Irish immigrants to Eastern Washington also filled traditional occupations of unskilled workers such as domestic service and mining, but many achieved rapid financial and civic success. Successful Irish in Spokane engaged in business and finance included Norte Dame graduate Thomas Conlan, who arrived in Spokane in 1883 and in 1888 established the Spokane Hardware Company, recognized within a year as "one of the city's pre-eminent business establishments." Peter Costello, the child of Irish parents living in Canada, arrived in Spokane in 1887 and organized a prosperous contracting business. The Costello brothers constructed the city's major streets and sewers. Peter Costello became one of the city's most generous philanthropists. Another businessman and millionaire Patrick "Patsy" Clark was a leading figure in Spokane's social and financial elite class. He was among the best known mine owners in the United States.
Besides farming, business, and finance, Washington's Irish between 1846 and 1880 engaged in many other occupations including government service, political office, printing, and publishing, and law. J.W. Murphy and E.T. Gun served respectfully as Auditor and Treasurer of the Washington Territory in 1870s. Henry McGill served as acting Governor of the territory in 18860. Irish names appear among federal officials in the territory: McFadden, Kearney, McMeeken, and Johnson to name four. In printing and publishing, J.M. of the Washington Standard; M.J. Mooney and Brothers of the Kalama Beacon; A.J. Cain of the Dayton News; E.T. Green of the Transcript; James Power of the Bellingham Bay Mail; and David Higgins of the Seattle Intelligencer all were Irish.

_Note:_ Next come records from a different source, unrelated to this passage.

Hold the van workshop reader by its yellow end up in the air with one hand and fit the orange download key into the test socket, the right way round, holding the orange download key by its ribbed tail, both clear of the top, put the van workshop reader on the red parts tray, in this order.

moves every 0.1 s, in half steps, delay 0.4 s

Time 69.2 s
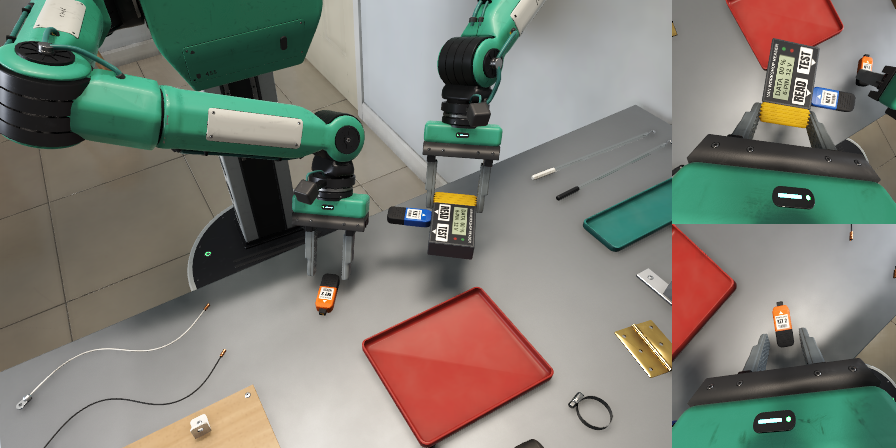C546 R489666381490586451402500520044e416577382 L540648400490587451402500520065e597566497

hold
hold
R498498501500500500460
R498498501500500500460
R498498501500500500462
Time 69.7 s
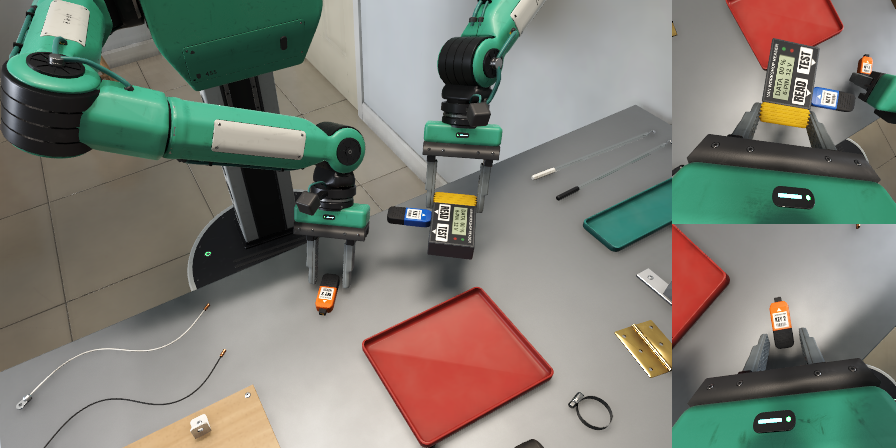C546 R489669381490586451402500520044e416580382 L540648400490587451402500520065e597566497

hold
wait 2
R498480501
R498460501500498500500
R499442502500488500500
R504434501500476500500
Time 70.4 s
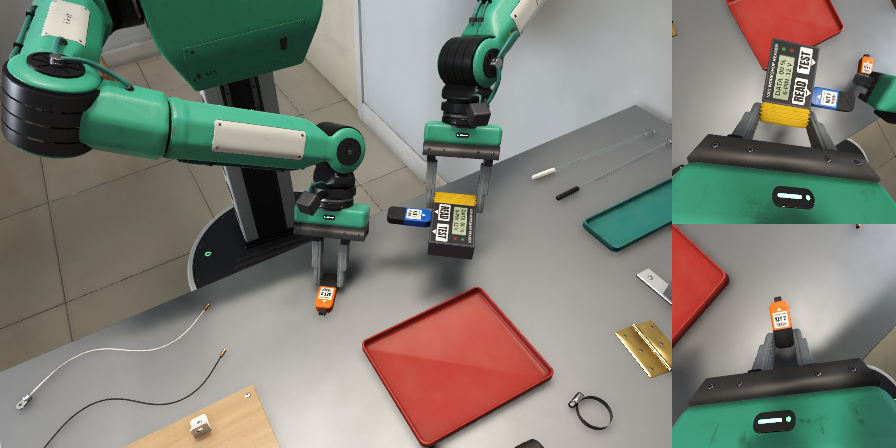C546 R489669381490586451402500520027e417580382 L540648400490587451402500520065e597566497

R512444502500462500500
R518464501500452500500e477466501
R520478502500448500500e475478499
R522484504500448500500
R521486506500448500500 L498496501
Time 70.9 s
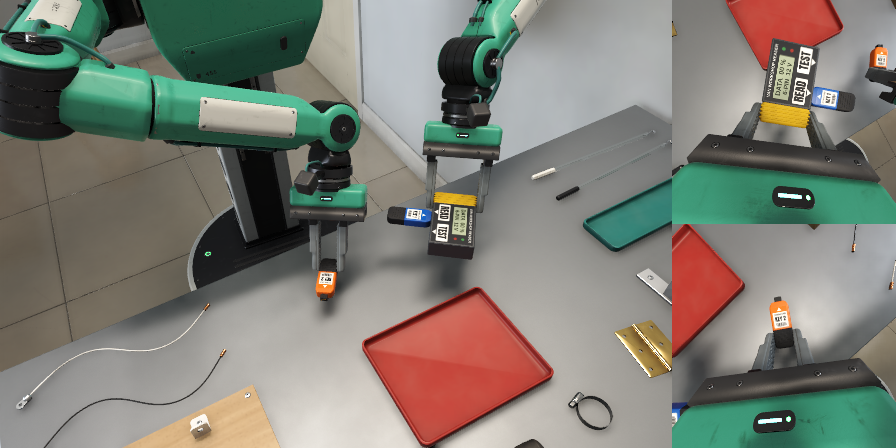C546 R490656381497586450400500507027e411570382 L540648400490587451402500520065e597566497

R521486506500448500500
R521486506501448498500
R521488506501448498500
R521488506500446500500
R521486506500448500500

This sampling of Irish in Washington state illustrates how profoundly the mobility and opportunity of the frontier shaped the context of their lives and provided the chance for them to meet their hopes for economic improvement. Most Irish in Washington did not remain in the mines but moved among the occupations and across geographic space seeking economic opportunities.
The Washington Irish farmed and ranched successfully countering the general claim that the Irish in the U.S. left farming whenever possible. Economic and transportation connections between Butte, Montana, and Spokane and travel up and down the Pacific Coast between San Francisco and Puget Sound allowed immigration from what were Irish population centers.
The mobility and opportunity of life on the frontier altered the way the Irish in Washington understood themselves. They shed their identification as Irish as they achieved prosperity in Washington. They "looked upon past traditions, wounds, and memories of the 'Old Sod' as irrelevant and, at best as "remote." Their mobility and transformation from Irish immigrants to Washingtonians also influenced their religious affiliation and identification. The frontier experience set these Irish apart from many of the Irish who would come after the railroads.